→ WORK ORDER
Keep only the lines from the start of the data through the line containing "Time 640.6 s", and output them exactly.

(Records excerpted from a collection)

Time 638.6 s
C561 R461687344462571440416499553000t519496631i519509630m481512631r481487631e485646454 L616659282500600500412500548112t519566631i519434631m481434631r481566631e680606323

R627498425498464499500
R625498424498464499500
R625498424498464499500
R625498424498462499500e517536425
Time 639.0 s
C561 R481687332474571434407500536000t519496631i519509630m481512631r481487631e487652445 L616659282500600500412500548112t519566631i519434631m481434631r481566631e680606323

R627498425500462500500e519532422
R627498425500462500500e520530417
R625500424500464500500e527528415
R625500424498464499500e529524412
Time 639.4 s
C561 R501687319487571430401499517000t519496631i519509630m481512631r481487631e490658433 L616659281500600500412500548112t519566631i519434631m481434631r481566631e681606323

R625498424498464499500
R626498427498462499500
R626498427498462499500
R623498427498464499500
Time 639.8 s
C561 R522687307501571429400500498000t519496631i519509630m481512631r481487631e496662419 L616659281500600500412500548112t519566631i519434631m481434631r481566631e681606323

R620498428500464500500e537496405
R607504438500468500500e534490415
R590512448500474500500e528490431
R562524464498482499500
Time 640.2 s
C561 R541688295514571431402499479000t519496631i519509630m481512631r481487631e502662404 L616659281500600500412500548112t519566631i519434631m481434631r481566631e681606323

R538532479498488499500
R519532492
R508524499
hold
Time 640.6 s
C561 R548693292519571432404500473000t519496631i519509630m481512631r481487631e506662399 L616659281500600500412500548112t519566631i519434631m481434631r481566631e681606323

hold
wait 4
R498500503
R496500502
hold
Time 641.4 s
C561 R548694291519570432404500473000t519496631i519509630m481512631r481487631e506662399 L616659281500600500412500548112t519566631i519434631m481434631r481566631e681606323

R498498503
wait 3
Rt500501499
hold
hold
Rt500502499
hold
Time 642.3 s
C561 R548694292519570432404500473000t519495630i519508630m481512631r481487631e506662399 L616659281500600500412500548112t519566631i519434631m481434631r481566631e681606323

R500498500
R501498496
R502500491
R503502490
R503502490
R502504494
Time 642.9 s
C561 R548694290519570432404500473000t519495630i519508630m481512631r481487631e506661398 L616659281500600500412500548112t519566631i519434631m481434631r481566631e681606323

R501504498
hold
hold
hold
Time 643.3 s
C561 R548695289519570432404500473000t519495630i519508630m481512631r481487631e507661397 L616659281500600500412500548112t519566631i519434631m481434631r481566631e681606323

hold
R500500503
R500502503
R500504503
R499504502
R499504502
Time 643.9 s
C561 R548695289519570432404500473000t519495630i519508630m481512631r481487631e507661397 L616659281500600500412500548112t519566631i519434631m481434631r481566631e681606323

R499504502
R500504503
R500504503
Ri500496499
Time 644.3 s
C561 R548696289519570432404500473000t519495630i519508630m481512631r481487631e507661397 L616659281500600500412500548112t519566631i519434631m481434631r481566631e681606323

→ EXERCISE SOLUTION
Time 638.6 s
C561 R461687344462571440416499553000t519496631i519509630m481512631r481487631e485646454 L616659282500600500412500548112t519566631i519434631m481434631r481566631e680606323

R627498425498464499500
R625498424498464499500
R625498424498464499500
R625498424498462499500e517536425
Time 639.0 s
C561 R481687332474571434407500536000t519496631i519509630m481512631r481487631e487652445 L616659282500600500412500548112t519566631i519434631m481434631r481566631e680606323

R627498425500462500500e519532422
R627498425500462500500e520530417
R625500424500464500500e527528415
R625500424498464499500e529524412
Time 639.4 s
C561 R501687319487571430401499517000t519496631i519509630m481512631r481487631e490658433 L616659281500600500412500548112t519566631i519434631m481434631r481566631e681606323

R625498424498464499500
R626498427498462499500
R626498427498462499500
R623498427498464499500
Time 639.8 s
C561 R522687307501571429400500498000t519496631i519509630m481512631r481487631e496662419 L616659281500600500412500548112t519566631i519434631m481434631r481566631e681606323

R620498428500464500500e537496405
R607504438500468500500e534490415
R590512448500474500500e528490431
R562524464498482499500
Time 640.2 s
C561 R541688295514571431402499479000t519496631i519509630m481512631r481487631e502662404 L616659281500600500412500548112t519566631i519434631m481434631r481566631e681606323

R538532479498488499500
R519532492
R508524499
hold
Time 640.6 s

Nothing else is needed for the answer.